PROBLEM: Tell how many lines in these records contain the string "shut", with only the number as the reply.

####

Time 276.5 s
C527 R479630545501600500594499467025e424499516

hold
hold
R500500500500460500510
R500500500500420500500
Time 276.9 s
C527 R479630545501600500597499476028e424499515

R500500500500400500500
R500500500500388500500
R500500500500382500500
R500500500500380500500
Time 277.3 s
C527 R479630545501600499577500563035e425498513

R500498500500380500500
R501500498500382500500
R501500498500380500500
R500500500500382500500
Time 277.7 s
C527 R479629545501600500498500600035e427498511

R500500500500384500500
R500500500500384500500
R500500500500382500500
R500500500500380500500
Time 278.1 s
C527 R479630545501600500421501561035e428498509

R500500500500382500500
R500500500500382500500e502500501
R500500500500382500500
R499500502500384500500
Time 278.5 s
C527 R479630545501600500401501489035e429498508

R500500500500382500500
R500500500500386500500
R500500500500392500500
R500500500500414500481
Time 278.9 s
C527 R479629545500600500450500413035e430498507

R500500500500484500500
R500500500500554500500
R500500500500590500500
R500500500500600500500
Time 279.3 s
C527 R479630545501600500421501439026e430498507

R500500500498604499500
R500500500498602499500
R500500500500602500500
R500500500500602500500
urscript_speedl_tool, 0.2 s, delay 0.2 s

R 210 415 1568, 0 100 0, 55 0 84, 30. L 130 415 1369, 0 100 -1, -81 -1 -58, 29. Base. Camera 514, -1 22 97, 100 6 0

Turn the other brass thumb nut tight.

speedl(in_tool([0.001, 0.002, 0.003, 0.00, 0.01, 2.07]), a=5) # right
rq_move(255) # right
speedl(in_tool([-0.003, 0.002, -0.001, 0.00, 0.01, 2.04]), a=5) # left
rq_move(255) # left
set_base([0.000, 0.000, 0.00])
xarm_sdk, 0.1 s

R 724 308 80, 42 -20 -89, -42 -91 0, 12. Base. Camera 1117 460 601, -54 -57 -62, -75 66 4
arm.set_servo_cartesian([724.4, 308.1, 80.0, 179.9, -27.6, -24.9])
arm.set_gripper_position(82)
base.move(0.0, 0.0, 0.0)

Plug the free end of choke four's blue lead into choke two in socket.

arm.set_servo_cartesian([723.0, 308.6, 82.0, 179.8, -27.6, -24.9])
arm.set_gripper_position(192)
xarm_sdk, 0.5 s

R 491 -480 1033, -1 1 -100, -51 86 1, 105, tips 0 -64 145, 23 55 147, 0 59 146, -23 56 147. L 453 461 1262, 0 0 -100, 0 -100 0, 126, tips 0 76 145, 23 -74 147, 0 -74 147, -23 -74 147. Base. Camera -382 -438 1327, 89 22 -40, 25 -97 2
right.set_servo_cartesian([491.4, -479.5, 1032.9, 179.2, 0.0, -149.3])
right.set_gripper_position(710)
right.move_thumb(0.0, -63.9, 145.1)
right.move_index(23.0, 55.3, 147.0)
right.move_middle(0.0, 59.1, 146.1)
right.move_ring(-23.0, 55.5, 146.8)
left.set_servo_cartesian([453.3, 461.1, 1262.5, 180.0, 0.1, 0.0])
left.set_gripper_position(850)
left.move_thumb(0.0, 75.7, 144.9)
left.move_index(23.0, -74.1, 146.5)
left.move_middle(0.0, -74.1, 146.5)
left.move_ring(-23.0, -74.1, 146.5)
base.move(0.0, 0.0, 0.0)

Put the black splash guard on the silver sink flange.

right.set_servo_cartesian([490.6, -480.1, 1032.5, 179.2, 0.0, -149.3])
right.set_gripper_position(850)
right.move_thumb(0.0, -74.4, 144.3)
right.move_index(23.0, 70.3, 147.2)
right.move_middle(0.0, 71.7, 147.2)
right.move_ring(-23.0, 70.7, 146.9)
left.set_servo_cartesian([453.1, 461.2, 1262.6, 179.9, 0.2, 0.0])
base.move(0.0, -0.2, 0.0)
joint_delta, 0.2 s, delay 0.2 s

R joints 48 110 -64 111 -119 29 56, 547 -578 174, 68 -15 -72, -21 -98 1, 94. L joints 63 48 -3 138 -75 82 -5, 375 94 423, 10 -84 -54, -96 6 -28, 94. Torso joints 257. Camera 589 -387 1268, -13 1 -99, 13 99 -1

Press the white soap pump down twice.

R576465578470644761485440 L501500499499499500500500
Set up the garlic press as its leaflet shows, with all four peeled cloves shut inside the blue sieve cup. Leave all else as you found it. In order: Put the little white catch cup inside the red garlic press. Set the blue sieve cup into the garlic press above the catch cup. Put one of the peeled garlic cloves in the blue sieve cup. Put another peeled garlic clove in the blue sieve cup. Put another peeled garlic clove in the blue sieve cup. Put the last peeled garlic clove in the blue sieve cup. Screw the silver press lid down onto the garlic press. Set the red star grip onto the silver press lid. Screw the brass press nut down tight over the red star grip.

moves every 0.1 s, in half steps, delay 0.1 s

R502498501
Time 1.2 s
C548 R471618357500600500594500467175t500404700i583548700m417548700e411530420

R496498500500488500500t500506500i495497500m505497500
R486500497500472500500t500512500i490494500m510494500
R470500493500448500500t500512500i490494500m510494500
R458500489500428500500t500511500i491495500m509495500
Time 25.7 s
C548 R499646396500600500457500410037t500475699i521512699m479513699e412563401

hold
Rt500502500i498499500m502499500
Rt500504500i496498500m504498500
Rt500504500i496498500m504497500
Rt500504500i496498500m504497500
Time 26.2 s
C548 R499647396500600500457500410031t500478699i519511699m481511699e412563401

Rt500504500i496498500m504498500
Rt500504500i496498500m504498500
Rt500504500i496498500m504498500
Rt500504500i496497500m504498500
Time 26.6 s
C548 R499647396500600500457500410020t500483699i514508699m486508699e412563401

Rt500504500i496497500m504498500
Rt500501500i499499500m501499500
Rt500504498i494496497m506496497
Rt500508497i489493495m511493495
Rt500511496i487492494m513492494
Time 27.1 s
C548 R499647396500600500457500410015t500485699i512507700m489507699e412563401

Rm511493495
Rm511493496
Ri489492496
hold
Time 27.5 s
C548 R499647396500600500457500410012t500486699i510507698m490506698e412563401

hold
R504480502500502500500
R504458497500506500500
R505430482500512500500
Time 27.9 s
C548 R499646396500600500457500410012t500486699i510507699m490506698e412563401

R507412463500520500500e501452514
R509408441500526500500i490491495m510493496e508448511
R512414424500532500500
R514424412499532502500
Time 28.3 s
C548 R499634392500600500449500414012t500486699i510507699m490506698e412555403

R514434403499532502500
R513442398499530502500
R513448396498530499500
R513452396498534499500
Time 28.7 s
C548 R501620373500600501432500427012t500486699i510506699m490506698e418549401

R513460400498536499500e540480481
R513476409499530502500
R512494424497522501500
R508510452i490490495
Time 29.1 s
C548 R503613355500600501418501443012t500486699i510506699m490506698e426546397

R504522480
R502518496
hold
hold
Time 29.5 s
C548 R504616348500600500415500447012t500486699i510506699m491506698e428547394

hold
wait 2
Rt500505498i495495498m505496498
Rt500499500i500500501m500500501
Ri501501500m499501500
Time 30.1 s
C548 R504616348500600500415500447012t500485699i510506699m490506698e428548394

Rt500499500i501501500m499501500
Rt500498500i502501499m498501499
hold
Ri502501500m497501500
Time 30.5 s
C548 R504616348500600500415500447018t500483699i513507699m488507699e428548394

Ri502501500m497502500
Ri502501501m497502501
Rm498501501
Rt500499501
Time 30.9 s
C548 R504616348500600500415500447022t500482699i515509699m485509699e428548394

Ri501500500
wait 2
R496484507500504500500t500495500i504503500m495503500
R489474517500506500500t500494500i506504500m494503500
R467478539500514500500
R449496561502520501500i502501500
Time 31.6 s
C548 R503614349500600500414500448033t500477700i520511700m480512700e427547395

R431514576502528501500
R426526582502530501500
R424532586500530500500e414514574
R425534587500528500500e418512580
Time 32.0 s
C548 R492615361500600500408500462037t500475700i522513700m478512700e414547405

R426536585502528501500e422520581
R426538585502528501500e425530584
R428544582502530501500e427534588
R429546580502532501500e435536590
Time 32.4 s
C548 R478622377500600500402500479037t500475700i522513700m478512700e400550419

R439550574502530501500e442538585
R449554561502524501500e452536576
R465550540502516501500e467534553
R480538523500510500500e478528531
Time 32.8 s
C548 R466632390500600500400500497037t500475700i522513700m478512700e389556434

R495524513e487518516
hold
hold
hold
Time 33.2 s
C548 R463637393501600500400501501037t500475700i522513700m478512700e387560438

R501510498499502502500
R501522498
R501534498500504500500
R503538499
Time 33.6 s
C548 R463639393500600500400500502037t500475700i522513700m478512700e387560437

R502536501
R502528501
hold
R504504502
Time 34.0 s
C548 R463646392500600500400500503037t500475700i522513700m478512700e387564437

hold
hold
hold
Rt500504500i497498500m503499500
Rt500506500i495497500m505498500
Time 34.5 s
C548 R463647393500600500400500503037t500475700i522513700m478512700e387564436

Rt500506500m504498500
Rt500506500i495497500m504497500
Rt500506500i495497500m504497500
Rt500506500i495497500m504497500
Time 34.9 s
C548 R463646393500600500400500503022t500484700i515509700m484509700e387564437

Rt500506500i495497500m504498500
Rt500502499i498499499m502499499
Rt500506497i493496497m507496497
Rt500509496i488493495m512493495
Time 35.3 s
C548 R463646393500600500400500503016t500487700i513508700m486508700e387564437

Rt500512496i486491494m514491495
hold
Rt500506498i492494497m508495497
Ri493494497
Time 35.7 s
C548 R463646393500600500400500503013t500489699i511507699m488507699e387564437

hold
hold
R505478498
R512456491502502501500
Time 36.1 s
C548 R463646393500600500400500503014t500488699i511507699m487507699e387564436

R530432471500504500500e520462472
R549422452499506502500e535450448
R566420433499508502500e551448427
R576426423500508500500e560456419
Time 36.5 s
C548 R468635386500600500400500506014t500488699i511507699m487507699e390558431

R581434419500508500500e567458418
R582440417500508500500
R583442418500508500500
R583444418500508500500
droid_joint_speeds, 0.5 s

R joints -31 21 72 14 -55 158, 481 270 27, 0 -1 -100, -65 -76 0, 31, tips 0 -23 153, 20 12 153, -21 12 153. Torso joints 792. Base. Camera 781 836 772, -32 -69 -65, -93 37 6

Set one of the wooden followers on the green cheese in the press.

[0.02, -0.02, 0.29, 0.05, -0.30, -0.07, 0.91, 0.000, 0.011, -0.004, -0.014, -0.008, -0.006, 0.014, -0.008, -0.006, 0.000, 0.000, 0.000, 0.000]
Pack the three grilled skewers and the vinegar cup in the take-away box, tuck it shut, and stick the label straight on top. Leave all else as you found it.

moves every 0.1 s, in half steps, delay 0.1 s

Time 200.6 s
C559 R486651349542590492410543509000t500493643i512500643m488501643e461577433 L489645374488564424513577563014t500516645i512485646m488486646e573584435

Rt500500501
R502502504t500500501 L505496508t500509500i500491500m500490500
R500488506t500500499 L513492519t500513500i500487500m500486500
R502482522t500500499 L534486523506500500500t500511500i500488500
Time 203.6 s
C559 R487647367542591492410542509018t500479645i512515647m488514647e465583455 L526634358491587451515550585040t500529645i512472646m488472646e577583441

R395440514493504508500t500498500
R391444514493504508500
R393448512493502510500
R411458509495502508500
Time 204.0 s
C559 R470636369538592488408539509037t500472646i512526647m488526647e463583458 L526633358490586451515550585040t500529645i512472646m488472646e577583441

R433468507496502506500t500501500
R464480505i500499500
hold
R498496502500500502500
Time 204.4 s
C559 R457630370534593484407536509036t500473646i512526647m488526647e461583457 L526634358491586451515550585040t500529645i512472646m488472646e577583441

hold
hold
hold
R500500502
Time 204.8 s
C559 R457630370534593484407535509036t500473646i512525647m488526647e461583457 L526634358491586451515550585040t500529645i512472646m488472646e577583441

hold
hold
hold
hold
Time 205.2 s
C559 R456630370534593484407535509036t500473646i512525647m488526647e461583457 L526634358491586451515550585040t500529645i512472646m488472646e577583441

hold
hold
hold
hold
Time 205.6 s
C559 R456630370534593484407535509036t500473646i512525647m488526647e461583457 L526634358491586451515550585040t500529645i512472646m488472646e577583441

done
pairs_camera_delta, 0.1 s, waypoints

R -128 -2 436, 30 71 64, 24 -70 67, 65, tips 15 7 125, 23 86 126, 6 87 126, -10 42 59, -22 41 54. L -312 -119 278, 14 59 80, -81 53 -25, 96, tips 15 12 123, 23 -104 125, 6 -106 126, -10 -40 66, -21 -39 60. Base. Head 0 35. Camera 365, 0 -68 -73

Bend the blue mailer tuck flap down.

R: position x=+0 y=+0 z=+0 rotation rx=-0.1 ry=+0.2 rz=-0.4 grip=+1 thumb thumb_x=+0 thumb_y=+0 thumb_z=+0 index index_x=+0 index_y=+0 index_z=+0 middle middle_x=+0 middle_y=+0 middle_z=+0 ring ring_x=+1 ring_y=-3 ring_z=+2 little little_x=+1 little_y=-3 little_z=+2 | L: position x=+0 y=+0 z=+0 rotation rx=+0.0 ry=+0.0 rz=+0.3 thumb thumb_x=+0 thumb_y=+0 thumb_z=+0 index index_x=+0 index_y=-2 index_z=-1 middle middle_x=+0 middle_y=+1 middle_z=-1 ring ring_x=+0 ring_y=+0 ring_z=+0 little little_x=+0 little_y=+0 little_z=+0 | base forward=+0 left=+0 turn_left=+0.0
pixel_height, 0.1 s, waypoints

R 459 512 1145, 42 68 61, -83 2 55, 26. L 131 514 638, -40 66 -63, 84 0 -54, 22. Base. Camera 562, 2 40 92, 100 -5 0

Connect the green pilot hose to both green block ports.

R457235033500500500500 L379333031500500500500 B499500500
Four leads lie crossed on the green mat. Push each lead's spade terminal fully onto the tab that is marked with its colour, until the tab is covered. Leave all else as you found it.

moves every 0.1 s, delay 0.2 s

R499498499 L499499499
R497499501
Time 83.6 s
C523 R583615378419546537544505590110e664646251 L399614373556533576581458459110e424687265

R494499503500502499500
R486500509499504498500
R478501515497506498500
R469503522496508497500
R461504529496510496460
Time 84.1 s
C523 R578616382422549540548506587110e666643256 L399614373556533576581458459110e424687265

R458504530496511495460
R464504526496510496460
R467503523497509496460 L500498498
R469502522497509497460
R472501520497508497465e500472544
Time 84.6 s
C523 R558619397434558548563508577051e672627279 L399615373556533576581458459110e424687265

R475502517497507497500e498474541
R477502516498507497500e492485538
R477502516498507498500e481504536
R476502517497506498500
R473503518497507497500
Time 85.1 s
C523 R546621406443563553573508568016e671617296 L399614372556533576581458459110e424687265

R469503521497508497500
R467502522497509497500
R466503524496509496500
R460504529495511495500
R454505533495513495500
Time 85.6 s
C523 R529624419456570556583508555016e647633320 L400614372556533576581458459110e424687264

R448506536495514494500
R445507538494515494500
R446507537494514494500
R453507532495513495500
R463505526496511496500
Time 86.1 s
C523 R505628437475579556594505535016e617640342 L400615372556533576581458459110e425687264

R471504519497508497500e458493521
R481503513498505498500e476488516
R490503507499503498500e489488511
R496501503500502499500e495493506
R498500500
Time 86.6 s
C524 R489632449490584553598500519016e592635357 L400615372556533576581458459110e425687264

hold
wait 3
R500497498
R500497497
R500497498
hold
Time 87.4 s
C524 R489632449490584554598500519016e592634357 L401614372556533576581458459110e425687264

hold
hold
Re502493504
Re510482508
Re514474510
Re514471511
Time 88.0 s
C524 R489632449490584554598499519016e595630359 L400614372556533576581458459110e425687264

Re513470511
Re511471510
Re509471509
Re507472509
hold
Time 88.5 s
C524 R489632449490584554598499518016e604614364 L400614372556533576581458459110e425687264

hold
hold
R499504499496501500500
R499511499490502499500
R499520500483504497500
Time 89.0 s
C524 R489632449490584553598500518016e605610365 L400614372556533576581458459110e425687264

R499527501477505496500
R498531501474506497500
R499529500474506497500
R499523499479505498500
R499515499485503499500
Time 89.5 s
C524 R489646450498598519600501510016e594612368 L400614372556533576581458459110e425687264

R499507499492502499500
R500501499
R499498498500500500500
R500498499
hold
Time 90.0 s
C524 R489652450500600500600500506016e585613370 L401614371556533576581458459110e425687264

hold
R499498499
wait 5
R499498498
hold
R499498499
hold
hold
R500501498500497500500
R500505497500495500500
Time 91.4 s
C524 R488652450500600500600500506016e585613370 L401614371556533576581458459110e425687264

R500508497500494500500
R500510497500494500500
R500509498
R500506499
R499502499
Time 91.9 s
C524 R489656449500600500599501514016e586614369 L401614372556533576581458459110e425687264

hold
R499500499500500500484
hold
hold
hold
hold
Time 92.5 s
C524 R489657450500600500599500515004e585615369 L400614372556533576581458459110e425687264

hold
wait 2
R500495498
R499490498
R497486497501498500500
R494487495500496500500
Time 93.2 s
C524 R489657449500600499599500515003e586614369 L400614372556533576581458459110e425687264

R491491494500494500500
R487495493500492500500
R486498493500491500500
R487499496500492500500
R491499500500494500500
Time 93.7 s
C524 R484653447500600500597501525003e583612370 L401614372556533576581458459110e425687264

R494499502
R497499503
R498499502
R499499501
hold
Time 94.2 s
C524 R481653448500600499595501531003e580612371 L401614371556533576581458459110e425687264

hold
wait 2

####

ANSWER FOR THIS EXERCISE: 2